When Brown rents his half of the cottage out for the summer, he and Keats head off to the Isle of Wight where Keats writes ardent letters to his ladylove. Well aware of his social status and the impossibility of a relationship between the two, he moves to London initially but is unable to stay away from the love of his life and returns to Hampstead to be with her. However, their courtship is destined to be short-lived.

Oscar-winning writer (for The Piano) and Oscar-nominated director (for the same film) Campion once again performs both functions on this film. Her task was to create a movie that was as visually beautiful as the words of Keats. She succeeds, mostly using the landscapes of Hyde and Bedfordshire. There is something magical about the English countryside, and the Australian-born Campion captures it like lightning in a bottle. Her characters take long, languid walks in meadows filled with spring flowers and wetlands with dry summer reeds. She also manages to recreate rustic 19th century country village life, as well as the harsh alleyways of London.

Whishaw has the thankless task of portraying the dying, love-struck poet and that’s not nearly as easy a job as you might think. How does one portray a sensitive genius and yet make him accessible to general audiences? If you aren’t sure, just watch Whishaw here. He does a really good job of making Keats seem like a real person instead of an icon, which biopics often do with the poets and authors of the period.

Cornish, mostly known for her Australian television appearances, is a revelation as Fanny. She plays the woman at turns forthright and self-confident, and at others completely besotted by love. She’s complex and not always likable, but always true to her convictions. It’s a career-making performance and one which potentially may generate some Oscar buzz. Schneider play Brown like a Scottish laird, witty and not without charm but fiercely possessive of his friend.

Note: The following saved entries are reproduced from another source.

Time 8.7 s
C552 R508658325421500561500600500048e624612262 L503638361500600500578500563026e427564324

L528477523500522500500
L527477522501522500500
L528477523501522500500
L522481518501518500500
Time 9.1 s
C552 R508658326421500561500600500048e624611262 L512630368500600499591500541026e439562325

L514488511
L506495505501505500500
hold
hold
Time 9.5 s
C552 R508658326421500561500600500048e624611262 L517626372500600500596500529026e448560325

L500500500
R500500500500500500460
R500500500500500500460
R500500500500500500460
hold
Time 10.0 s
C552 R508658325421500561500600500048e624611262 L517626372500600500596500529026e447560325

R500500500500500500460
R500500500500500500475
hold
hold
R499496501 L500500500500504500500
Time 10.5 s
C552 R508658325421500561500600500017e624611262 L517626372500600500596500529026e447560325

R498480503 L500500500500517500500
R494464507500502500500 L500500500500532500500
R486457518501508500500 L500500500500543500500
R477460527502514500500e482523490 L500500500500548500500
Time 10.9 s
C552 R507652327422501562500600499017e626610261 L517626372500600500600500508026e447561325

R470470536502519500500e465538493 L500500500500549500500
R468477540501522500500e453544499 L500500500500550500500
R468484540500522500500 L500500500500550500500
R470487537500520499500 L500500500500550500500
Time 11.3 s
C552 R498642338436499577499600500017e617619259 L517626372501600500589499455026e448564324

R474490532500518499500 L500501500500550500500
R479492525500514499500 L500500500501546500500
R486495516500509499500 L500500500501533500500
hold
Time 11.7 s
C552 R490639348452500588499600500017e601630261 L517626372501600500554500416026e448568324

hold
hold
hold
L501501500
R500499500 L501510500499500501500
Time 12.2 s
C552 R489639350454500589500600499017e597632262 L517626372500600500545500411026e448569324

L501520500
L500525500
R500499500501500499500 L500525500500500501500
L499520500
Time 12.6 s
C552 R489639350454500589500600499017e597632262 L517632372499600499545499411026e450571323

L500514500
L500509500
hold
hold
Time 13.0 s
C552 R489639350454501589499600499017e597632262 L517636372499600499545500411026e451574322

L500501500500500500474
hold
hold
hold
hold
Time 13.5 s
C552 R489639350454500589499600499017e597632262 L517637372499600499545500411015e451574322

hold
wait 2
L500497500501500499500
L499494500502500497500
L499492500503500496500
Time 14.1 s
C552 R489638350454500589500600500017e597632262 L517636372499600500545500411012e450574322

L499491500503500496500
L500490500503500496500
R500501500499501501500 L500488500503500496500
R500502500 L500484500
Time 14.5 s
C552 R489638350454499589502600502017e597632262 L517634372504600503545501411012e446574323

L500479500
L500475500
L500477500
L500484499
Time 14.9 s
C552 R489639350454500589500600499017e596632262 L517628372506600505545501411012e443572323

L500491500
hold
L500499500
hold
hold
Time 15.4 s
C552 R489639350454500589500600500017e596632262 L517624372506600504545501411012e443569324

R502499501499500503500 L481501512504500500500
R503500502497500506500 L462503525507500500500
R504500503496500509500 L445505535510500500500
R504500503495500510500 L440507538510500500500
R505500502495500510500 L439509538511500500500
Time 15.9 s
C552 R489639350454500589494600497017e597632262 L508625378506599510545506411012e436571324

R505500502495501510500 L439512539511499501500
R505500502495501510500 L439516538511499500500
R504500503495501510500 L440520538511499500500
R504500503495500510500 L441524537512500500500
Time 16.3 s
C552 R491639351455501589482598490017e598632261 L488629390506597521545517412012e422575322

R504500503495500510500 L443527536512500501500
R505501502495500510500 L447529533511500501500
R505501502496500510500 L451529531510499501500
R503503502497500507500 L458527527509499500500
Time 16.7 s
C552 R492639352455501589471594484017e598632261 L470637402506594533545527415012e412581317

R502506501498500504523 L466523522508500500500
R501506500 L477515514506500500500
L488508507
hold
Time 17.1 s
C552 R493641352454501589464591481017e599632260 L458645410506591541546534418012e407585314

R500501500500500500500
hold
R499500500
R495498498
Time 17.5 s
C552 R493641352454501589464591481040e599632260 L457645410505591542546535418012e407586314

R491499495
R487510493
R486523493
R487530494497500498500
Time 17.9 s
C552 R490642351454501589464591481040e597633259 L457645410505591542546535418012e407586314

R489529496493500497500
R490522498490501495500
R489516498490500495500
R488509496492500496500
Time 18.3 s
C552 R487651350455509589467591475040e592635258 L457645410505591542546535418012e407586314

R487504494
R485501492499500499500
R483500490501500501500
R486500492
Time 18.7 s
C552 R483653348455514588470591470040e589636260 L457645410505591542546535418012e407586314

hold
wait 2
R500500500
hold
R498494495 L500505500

Keats himself wrote that a thing of beauty is a joy forever, and Bright Star certainly fits the bill. Is this the definitive biography of Keats? No, because this is more a chronicle of his relationship with Fanny, the details of which must be inferred mostly through letters later in life from Fanny to her sister – most of the letters Keats wrote her from the Isle of Wight and Italy (where he went at the end of his life in an attempt to beat the tuberculosis) were destroyed at the poet’s request. Still, I’ve always wondered what makes a romantic poet so gosh-darned romantic, and Bright Star gives us an answer worth considering. There is no overt sexuality – the two followed the morals of their day, limiting their affection to ardent hand-holding and a few chaste kisses – but nonetheless this is a sexy movie – sexy in the ways of the heart.

REASONS TO GO: Cornish’s amazing performance, as well as solid work from Whishaw and Schneider is buttressed by cinematography of extraordinary beauty. Stay for the closing credits to listen to Whishaw read the poet’s own words regarding his love affair, which are worth the price of admission alone.

REASONS TO STAY: The film moves at a glacial pace at times which may drive modern movie audiences to distraction.

FAMILY VALUES: Perfectly suitable for all ages.

TRIVIAL PURSUIT: The Hyde House and Estate substituted for the actual Keats House in Hampstead Heath because the director deemed it “too small.”

HOME OR THEATER: A British costume romantic drama set at the turn of the 19th century? Sounds like home video to me.